Top of the watchdogs' list is a 760-billion-euro ($940 billion) mass of bad loans that was still weighing on banks' balance sheets in the third quarter of 2017, a figure that had fallen by 200 billion over two years.

World Bulletin / News Desk

Eurozone banks have made progress since the financial crisis, but must do more to put their houses in order during economic good times, European Central Bank (ECB) watchdogs said Wednesday.

"Certain banks must do more. In particular, they must clean up their balance sheets," chief ECB supervisor Daniele Nouy told reporters in Frankfurt.

So-called non-performing loans (NPLs) -- on which borrowers have failed to keep up with repayments -- "drag down profits, they divert resources that could be put to more productive use, and they keep banks from financing the real economy," Nouy said.

"Banks should use the good times to reduce NPLs... once a downturn sets in, it will become much harder," she added.

For its part, the ECB will lay out more clearly how it expects banks to set aside cash to cover the risks of future bad loans in an update to its guidance.

With the banking sector more robust, plans to establish a eurozone-wide deposit insurance scheme known as EDIS could advance "a step further", Nouy continued.
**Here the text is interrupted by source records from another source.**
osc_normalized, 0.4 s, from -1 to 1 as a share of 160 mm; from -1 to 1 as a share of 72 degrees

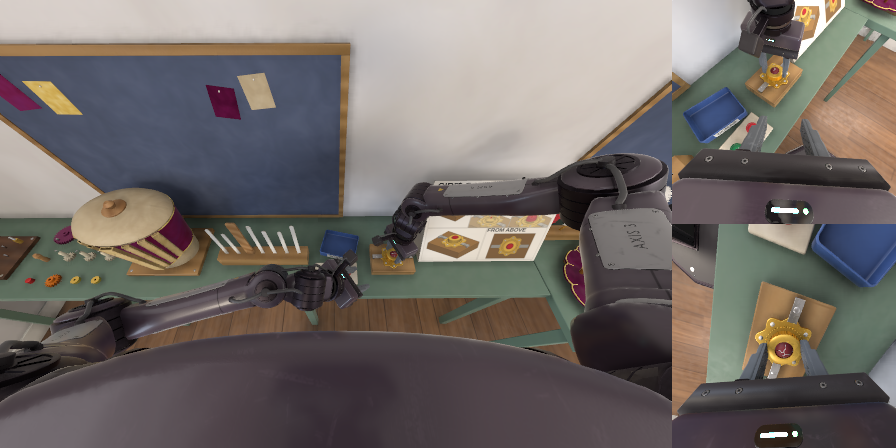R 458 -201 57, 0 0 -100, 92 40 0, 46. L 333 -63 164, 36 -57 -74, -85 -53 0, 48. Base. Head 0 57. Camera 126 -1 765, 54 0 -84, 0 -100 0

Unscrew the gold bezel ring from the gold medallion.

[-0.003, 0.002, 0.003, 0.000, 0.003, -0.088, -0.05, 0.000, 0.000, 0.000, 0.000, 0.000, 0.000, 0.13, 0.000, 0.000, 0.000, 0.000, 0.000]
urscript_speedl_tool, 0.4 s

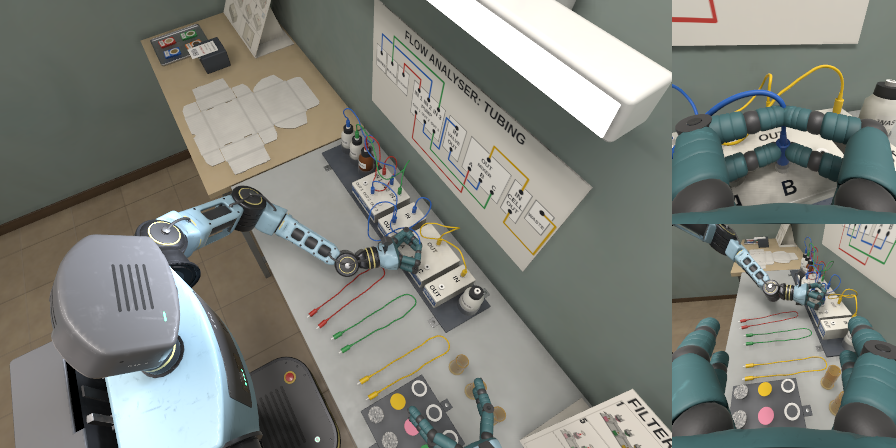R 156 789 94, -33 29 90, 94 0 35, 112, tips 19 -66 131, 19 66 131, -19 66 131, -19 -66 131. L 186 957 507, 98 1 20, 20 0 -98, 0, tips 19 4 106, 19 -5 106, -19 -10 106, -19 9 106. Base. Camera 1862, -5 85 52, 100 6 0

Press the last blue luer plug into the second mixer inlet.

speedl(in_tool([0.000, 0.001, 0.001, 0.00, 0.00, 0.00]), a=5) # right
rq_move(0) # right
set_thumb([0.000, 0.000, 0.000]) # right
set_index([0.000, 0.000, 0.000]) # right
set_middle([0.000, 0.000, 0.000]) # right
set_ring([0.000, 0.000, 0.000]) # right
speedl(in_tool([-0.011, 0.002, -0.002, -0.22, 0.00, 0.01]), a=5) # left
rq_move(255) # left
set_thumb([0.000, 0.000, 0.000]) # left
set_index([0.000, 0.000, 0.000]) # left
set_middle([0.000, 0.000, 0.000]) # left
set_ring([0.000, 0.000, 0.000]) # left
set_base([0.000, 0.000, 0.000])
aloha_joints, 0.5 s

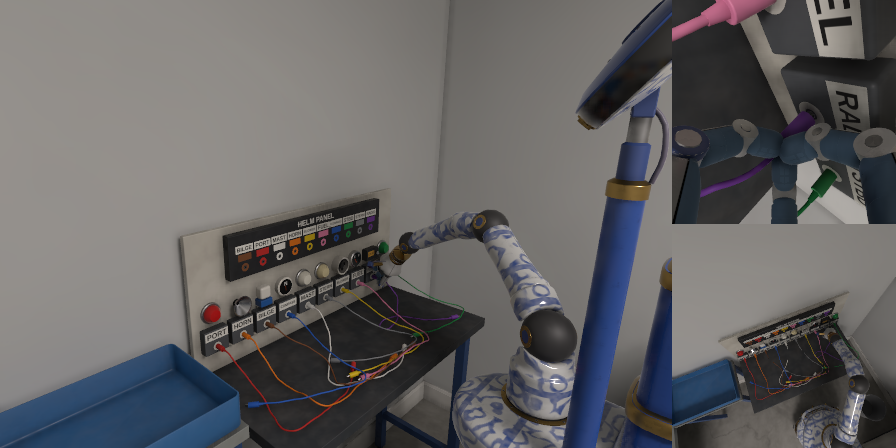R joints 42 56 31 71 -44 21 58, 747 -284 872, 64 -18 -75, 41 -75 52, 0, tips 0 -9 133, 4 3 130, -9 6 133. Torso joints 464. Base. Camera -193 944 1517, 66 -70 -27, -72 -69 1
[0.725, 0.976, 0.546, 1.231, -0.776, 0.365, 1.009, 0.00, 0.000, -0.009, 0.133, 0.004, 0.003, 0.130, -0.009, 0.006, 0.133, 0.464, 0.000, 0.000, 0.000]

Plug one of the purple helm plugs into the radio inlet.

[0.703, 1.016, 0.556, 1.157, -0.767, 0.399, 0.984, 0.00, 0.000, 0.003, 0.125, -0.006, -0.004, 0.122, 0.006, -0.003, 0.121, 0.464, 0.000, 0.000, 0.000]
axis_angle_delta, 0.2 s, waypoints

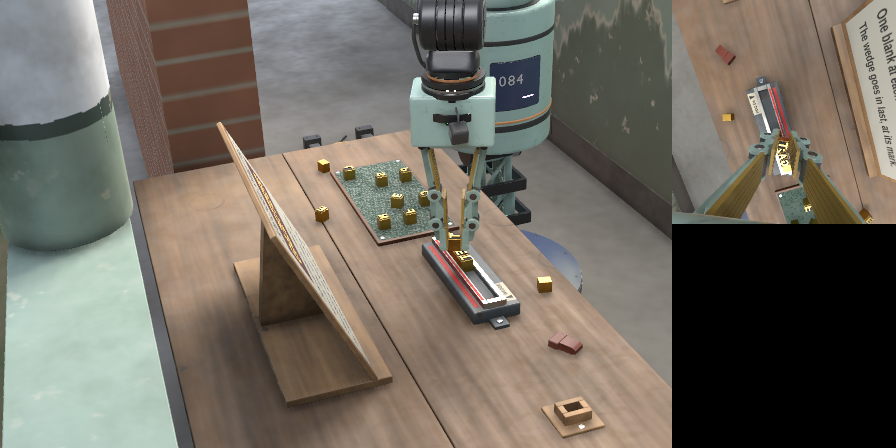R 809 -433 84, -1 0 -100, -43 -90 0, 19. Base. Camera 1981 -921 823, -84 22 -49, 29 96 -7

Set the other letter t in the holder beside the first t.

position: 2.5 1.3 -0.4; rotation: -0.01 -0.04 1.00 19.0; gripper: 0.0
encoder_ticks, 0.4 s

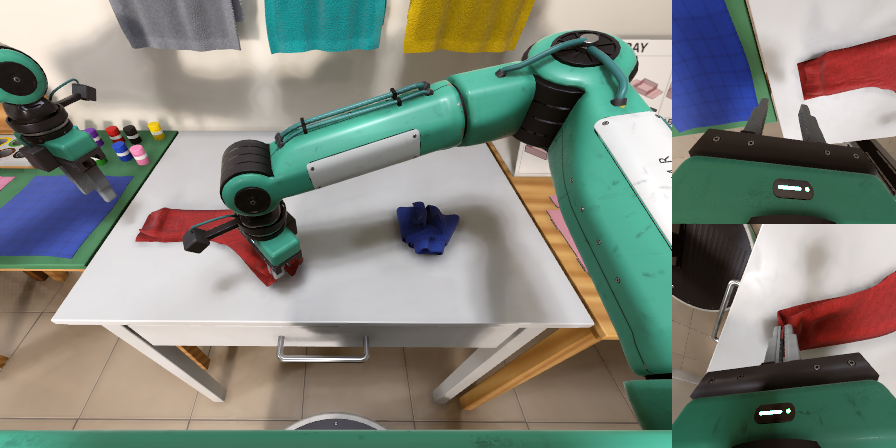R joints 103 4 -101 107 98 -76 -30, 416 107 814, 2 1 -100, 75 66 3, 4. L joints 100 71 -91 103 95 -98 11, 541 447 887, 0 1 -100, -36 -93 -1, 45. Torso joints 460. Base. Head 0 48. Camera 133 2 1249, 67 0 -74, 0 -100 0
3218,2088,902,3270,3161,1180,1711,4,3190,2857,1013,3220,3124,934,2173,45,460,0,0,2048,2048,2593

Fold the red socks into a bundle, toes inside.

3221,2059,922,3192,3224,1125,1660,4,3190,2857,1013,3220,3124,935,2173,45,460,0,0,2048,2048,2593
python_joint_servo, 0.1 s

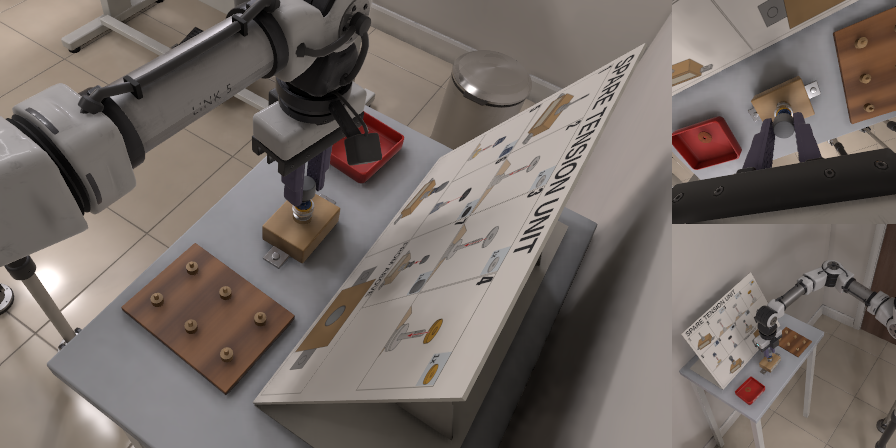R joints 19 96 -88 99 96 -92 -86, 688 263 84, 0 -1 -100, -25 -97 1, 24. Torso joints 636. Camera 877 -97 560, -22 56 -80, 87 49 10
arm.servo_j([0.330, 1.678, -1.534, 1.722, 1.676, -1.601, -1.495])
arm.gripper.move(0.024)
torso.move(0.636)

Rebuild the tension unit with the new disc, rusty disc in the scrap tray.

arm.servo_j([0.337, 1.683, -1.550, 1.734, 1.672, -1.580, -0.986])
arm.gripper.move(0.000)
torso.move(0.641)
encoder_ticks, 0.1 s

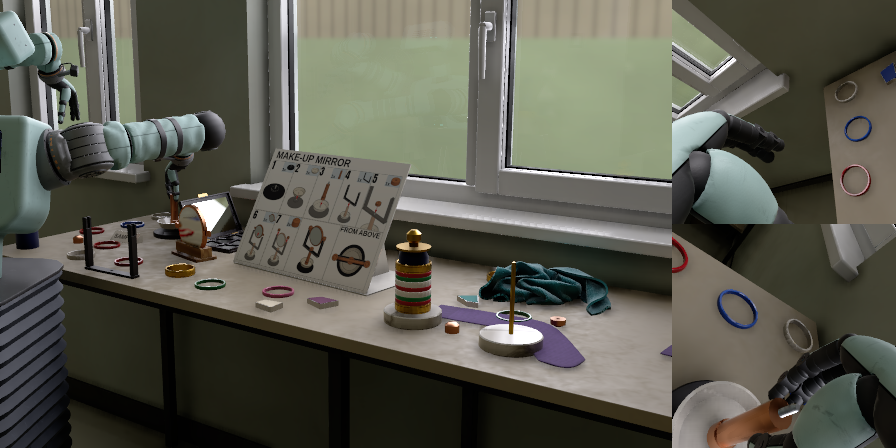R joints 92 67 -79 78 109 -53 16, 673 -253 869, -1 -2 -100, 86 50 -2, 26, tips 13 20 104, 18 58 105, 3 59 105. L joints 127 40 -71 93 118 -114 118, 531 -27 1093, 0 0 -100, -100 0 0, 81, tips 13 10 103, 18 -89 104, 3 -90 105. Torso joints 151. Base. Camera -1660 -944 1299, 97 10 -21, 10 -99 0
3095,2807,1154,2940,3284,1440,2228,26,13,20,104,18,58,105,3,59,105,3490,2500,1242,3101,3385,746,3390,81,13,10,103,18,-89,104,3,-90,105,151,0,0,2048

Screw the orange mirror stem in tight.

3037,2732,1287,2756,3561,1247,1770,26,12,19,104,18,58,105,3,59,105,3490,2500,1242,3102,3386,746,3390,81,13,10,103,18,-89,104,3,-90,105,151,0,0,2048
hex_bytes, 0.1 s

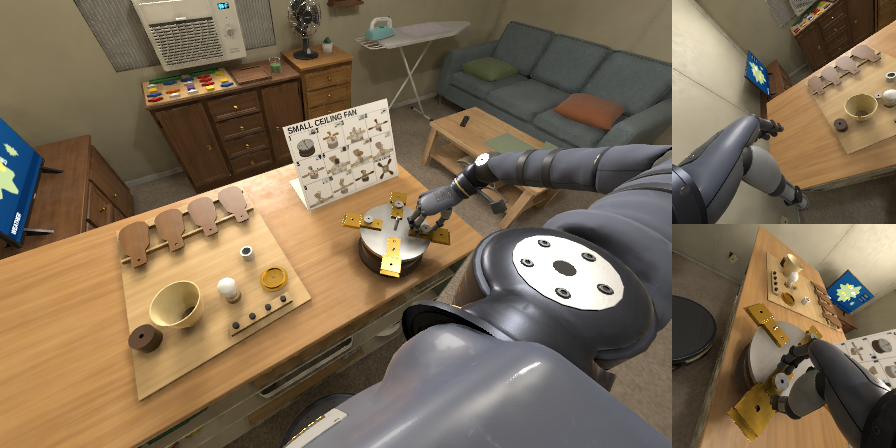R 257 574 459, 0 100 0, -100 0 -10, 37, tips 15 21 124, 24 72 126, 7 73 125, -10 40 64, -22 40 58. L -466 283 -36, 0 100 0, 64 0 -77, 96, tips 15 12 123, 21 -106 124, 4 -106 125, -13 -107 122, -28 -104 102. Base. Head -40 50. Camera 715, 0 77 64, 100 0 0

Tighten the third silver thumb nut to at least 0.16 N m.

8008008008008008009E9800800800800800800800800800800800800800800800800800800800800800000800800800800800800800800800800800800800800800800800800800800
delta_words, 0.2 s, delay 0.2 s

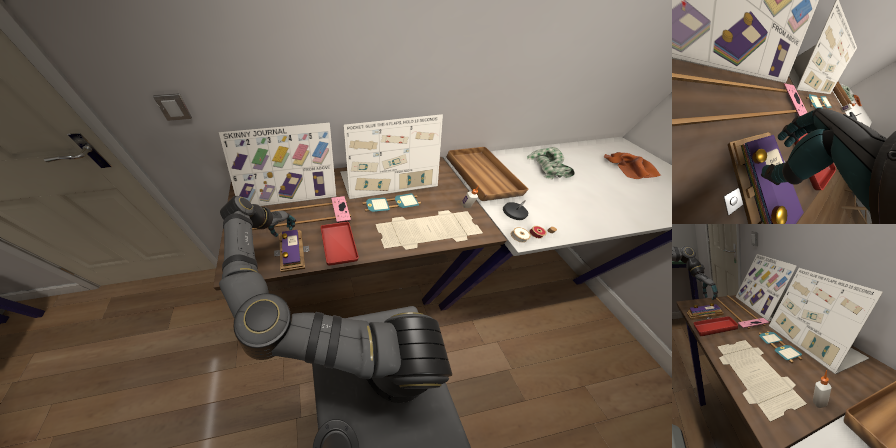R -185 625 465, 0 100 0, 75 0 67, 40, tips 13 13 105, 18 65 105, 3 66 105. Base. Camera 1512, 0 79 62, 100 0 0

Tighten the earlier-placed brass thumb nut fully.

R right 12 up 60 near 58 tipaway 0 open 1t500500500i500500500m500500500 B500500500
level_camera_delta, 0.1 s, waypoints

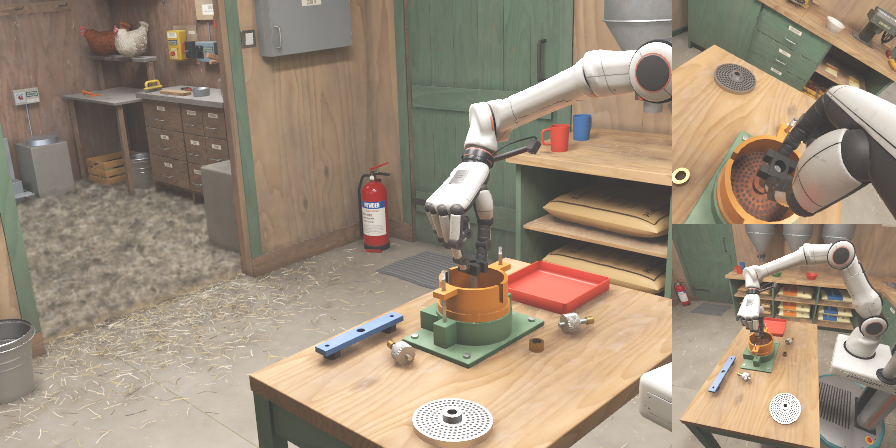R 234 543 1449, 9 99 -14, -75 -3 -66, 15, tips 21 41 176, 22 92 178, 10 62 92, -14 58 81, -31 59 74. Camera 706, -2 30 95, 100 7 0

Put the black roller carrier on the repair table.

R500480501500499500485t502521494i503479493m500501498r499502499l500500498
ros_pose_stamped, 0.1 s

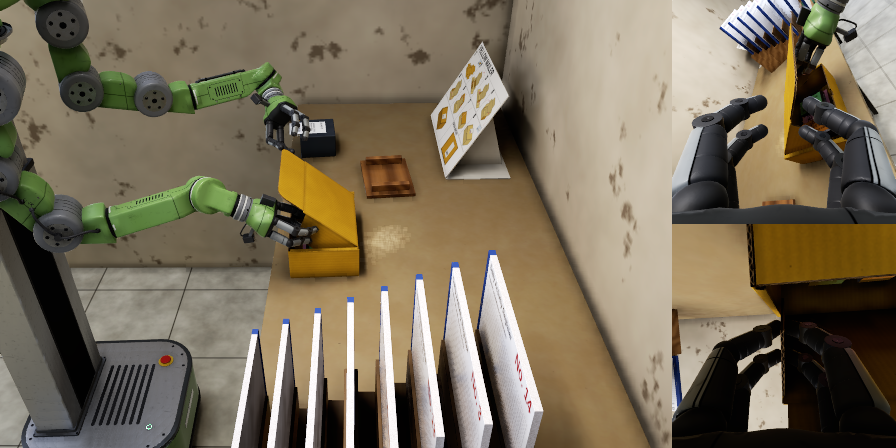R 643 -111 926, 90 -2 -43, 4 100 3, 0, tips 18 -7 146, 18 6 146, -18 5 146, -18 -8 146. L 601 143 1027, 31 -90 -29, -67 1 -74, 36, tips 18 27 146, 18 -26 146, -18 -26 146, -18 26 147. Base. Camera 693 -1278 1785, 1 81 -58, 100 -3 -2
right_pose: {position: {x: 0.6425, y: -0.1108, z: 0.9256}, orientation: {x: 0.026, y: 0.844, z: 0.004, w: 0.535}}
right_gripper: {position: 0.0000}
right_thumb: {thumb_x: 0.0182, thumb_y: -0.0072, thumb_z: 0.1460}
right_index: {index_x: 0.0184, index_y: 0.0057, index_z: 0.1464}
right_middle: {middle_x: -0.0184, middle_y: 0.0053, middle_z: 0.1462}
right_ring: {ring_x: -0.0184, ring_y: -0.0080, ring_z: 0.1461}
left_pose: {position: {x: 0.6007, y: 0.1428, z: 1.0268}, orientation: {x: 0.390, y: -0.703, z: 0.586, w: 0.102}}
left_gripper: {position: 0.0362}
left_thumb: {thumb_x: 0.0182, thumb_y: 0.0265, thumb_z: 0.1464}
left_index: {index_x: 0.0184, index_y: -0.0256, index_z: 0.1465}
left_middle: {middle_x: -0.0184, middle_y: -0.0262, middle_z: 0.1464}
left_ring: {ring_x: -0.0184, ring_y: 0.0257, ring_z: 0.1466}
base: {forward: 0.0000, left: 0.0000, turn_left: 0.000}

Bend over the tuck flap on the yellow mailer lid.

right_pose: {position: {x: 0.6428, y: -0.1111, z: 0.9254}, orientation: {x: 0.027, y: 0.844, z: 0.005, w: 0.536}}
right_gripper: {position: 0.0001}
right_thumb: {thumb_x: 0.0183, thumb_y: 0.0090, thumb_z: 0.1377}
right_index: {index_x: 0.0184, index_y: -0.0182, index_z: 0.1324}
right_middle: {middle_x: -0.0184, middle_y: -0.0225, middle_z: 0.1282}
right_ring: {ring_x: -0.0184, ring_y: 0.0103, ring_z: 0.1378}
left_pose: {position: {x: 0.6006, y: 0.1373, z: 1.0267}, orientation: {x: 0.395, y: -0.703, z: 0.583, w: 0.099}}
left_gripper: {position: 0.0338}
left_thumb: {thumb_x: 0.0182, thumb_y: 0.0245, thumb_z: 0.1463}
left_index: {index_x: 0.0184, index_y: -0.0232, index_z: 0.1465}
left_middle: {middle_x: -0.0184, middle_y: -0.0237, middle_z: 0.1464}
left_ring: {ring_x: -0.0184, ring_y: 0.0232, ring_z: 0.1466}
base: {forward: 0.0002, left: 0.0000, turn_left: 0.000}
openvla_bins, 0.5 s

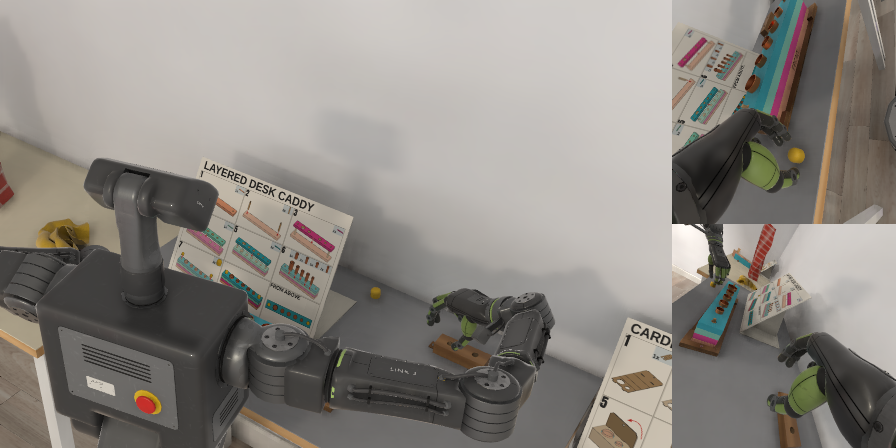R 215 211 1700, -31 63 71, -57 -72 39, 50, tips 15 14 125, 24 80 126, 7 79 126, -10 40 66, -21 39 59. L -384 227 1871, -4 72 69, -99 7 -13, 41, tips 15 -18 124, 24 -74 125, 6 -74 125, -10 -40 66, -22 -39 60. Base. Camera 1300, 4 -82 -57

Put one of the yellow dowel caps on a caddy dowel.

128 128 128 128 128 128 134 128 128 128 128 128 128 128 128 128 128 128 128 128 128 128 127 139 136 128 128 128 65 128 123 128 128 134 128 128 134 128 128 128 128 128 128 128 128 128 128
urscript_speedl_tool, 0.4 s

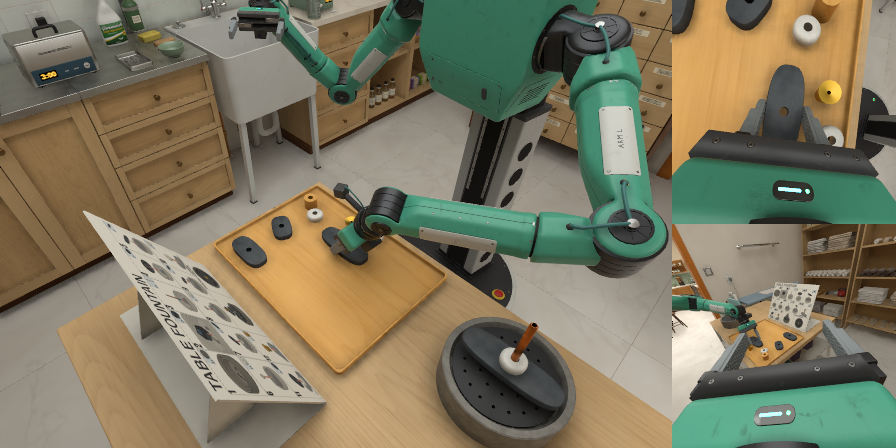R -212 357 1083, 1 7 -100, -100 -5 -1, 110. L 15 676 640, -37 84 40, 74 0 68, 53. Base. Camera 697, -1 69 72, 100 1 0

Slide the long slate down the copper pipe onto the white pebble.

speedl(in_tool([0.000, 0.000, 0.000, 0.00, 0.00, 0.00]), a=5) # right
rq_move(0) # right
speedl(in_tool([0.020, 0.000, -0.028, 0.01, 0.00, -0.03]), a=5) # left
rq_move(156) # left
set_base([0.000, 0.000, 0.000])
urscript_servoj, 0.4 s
The European Commission in Brussels is keen to push forward with the scheme, but governments and lenders in wealthier, more stable countries like Germany and the Netherlands fear they will end up on the hook for upsets in nations like Italy or Greece with higher debt levels.

Meanwhile, the ECB's deputy banking supervision chief Sabine Lautenschlaeger warned that banks "must continue to prepare for any outcome, including a hard Brexit" if talks between London and Brussels on Britain's departure from the EU fail to reach an agreement.

Uncertainty still looms large over whether London-based lenders will retain their privileged access to EU markets after Britain leaves next year.

Eight have already submitted applications for a eurozone banking license while four others will "significantly extend their activities in the euro area," Lautenschlaeger said.

Any remaining banks must present their plans at the very latest by June, she added.

"We won't tolerate any empty shells," Lautenschlaeger said, reiterating supervisors' longstanding insistence that "banks need to establish sufficient local capabilities in areas such as pricing, trading, hedging and risk management" if they move onto the Continent.